Friday, February 11, 2011

Just one of those days...


Do you ever have one of these days? I sure am!
Lyla and I aren't finished breast feeding as per my below note. It all went downhill after she was upset at me for being gone, and I thought for sure my milk was gone too! Man was I wrong.... now she's feeding more than ever.

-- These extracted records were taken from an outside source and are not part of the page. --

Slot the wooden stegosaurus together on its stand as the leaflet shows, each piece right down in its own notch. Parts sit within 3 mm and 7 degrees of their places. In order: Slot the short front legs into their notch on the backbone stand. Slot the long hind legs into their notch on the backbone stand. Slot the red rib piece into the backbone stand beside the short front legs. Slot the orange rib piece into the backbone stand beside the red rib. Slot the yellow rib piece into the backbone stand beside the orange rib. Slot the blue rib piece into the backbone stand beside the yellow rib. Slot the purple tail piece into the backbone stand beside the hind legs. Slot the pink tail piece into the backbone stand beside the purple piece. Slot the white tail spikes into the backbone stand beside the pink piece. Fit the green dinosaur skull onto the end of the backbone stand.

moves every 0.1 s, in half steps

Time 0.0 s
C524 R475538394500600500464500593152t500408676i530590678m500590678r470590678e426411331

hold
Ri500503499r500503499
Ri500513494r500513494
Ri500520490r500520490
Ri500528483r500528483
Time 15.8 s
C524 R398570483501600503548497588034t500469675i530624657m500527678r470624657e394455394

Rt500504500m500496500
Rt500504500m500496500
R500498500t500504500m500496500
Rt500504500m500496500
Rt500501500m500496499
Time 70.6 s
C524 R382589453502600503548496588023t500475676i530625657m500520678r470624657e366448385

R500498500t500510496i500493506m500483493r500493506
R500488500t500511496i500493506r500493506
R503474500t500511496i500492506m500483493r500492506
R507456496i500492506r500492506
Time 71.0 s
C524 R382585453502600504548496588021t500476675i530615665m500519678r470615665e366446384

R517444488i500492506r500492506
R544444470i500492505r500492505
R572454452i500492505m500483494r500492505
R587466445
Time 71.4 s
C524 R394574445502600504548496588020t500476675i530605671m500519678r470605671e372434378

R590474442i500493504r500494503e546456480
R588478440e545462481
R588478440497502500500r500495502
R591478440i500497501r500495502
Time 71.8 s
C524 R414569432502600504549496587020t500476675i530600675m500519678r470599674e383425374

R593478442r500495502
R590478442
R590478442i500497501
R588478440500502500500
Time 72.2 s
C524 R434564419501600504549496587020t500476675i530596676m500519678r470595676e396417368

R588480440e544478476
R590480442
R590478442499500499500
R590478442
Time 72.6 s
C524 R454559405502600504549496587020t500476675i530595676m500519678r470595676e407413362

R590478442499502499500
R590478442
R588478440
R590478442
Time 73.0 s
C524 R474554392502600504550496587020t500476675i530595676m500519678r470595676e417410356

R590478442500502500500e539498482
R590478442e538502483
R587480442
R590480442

Just got back from the Pediatrician. No help there. It wasn't our regular Doctor and this "fill in" just wasn't helping us at all. He told me that she will stop at some point. "DON'T GIVE IN". Well after thirty minutes of Lyla screaming at the office I think we scared everyone out of there. She had snot running down her face, she shoved her finger so far up her nose that she started crying even harder (if that was possible), my neck is clawed and sore, I can't think, and I wanted wine at 12pm. Houston, I think we have a problem.

I need to take control. Lyla can't get away with everything and if I keep it up she will be one of those cranky toddlers that bosses her parents around. Why is it so hard? She's 19 months old and she's in control.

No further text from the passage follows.